BKO: Bangkok KnockoutReviewed By Jay Seaver
Posted 08/19/11 12:45:36
SCREENED AT THE 2011 FANTASIA INTERNATIONAL FILM FESTIVAL: In many ways, the relative merits of "Bangkok Knockout" can be summed up by how its cast credits are presented, both in the film and online: In the closing scroll, the first thing presented after a character's name was not the actor who played the role, but what style of martial arts he or she used. If I'd had some foresight, I would have used my phone to snap some pictures of that scroll, not for that curiosity, but because I've yet to find a site which matches character names with actors to use as reference while writing this review. The thing is, it's almost not a big deal; it's not like anybody is going to spend time critiquing individual performances for this one.The bulk of the characters are students of the late Master Udon, competing in a contest to find Thailand's best stunt team with the winner getting a chance to work for Hollywood producer Mr. Snead. The surprise comes after their victory dinner - Udon's son Pod, niece Fern, and students Lerm, Ed, Ko, James, and Pom, along with their teacher Rom, wake up from a drugged stupor to find that their friend Joy has been kidnapped and they've got to fight their way past a group of professional killers in an unfinished housing development to rescue her, while Snead takes bets from rich foreigners on who will survive each encounter.
Director Panna Rittikrai and producer Pracha Pinkaew know this game pretty well; though their names may not be immediately recognizable, they are the ones who discovered and developed the careers of Tony Jaa, Jija Yanin, and other Thai action stars. There may be a Jaa or Yanin in this cast, but this likely won't be the movie that catapults them to stardom. Some other movie might; it's just that here, they are part of a large ensemble that is fairly homogenous. They're all capable enough, called on to do more or less the same thing between fights, with only a couple of the fighters called upon to establish much of an individual personality. Still, while none of the main cast display the charisma required to steal the picture, none of the fighters embarrass themselves. This, sadly, cannot be said for the supporting cast, who are almost all terrible, which is kind of annoying - since they're not fighting, they're just there to act, and one would hope they could do that at least a little.

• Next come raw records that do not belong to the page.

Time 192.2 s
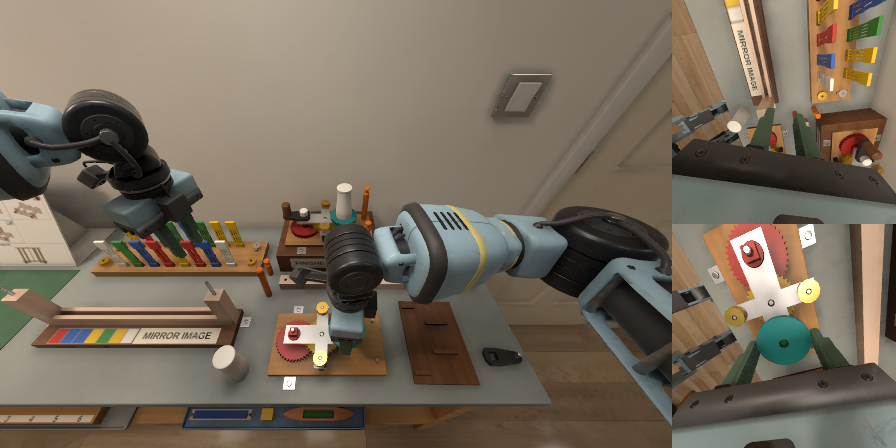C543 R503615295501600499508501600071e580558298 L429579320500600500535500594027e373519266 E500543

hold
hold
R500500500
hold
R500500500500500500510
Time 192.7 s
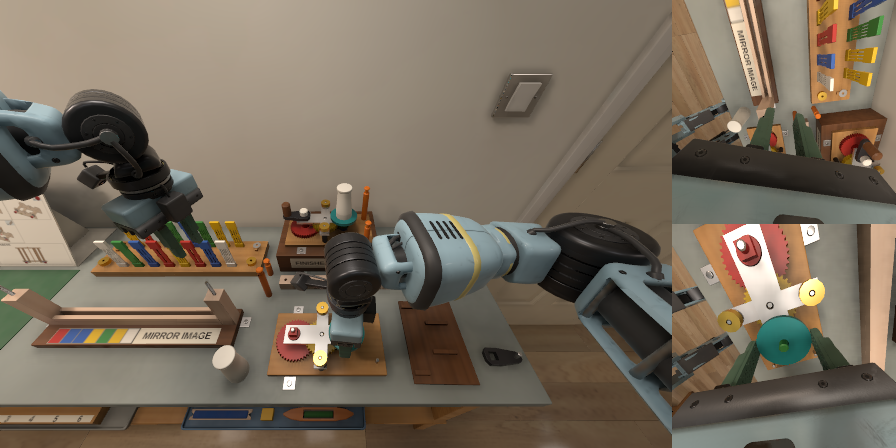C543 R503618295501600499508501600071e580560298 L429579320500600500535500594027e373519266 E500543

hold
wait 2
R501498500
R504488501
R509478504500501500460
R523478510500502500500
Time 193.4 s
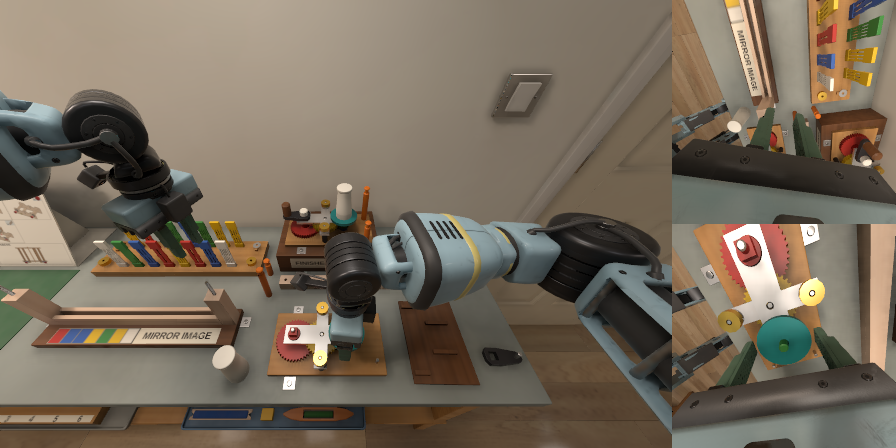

They can't, though, and some of their scenes are really torture. There's a comic relief character who is just not funny at all, but that's not really a big deal. What's worse are the cut-aways to Snead and his four customers, which are poorly-acted, cheap-looking, and just leaden, spelling out exactly what odds Snead is giving and acting like the audience cares about which gambler is up or down in the slightest. A couple of things which look like subplots but actually go nowhere show up here, and a few more back in the site, giving the feeling that Rittikrai and his co-writers had vague ideas about the story but never fleshed them out. Everything that is not an action scene feels sloppy; even those who generally don't notice such things will probably wonder how the place can appear remote and isolated in one shot but near a major highway in the next.
So, everything but the fighting is pretty bad. But, well, that's a pretty huge exception; once the plot is set up, any time not spent with Snead & company is spent fighting, and this is a thing Rittikrai does well. Though the story has everybody studying under the same master, every protagonist has different styles, so we see a bit of everything from muay thai to kung fu to silat. It's well-choreographed and shot, and there are plenty of the sort of falls and hits that assure the audience that stunt performers in Thailand have just a terrible union, because that has got to hurt. And while one might think that an unfinished housing development doesn't offer that much variety in action scenes, that fails to take into account just how bonkers Rittikrai's and Pinkaew's movies can be; this one involves axes, crossdressing, and the basement being rigged for a cage match. And then, for the finale... People fight on top of moving trucks all the time (though seldom looking as dangerously real as it does here), but how about underneath it?As much as the martial-arts movie that can't do anything but fights right is a cliché, one seldom sees the difference as starkly displayed as it is with "Bangkok Knockout". As inept as the rest of the movie is, the action is good (and occasionally great) enough to make up for it. It's certainly not a complete movie, but it gets the important stuff right.